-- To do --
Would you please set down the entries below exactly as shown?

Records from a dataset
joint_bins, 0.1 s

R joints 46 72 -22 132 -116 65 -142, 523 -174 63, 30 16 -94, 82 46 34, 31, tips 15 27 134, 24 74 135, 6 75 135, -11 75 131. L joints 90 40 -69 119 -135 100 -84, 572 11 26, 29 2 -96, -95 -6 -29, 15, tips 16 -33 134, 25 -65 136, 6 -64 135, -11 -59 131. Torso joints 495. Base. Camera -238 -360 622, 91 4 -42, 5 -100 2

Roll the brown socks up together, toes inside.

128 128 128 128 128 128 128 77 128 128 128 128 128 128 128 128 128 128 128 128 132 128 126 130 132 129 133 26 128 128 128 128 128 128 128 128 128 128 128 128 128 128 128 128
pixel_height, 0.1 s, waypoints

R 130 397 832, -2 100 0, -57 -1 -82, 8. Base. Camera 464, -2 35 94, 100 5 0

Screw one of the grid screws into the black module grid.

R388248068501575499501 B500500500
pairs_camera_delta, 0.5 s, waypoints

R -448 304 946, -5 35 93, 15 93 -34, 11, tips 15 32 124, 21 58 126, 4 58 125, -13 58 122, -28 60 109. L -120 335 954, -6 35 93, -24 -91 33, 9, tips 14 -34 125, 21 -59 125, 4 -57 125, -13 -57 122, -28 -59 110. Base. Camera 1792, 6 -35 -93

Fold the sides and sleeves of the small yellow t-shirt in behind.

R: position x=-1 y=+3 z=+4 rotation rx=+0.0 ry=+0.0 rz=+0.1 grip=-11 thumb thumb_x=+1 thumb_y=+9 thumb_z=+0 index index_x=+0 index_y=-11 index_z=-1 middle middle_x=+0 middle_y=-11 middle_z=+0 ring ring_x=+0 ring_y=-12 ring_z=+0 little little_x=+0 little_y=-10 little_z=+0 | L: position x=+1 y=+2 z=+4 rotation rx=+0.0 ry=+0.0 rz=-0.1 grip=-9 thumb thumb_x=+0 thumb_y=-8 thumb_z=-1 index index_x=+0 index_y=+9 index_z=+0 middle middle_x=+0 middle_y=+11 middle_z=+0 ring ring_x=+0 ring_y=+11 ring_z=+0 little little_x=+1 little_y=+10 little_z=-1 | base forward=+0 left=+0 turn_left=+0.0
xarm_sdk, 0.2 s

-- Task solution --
joint_bins, 0.1 s

R joints 46 72 -22 132 -116 65 -142, 523 -174 63, 30 16 -94, 82 46 34, 31, tips 15 27 134, 24 74 135, 6 75 135, -11 75 131. L joints 90 40 -69 119 -135 100 -84, 572 11 26, 29 2 -96, -95 -6 -29, 15, tips 16 -33 134, 25 -65 136, 6 -64 135, -11 -59 131. Torso joints 495. Base. Camera -238 -360 622, 91 4 -42, 5 -100 2

Roll the brown socks up together, toes inside.

128 128 128 128 128 128 128 77 128 128 128 128 128 128 128 128 128 128 128 128 132 128 126 130 132 129 133 26 128 128 128 128 128 128 128 128 128 128 128 128 128 128 128 128
pixel_height, 0.1 s, waypoints

R 130 397 832, -2 100 0, -57 -1 -82, 8. Base. Camera 464, -2 35 94, 100 5 0

Screw one of the grid screws into the black module grid.

R388248068501575499501 B500500500
pairs_camera_delta, 0.5 s, waypoints

R -448 304 946, -5 35 93, 15 93 -34, 11, tips 15 32 124, 21 58 126, 4 58 125, -13 58 122, -28 60 109. L -120 335 954, -6 35 93, -24 -91 33, 9, tips 14 -34 125, 21 -59 125, 4 -57 125, -13 -57 122, -28 -59 110. Base. Camera 1792, 6 -35 -93

Fold the sides and sleeves of the small yellow t-shirt in behind.

R: position x=-1 y=+3 z=+4 rotation rx=+0.0 ry=+0.0 rz=+0.1 grip=-11 thumb thumb_x=+1 thumb_y=+9 thumb_z=+0 index index_x=+0 index_y=-11 index_z=-1 middle middle_x=+0 middle_y=-11 middle_z=+0 ring ring_x=+0 ring_y=-12 ring_z=+0 little little_x=+0 little_y=-10 little_z=+0 | L: position x=+1 y=+2 z=+4 rotation rx=+0.0 ry=+0.0 rz=-0.1 grip=-9 thumb thumb_x=+0 thumb_y=-8 thumb_z=-1 index index_x=+0 index_y=+9 index_z=+0 middle middle_x=+0 middle_y=+11 middle_z=+0 ring ring_x=+0 ring_y=+11 ring_z=+0 little little_x=+1 little_y=+10 little_z=-1 | base forward=+0 left=+0 turn_left=+0.0
xarm_sdk, 0.2 s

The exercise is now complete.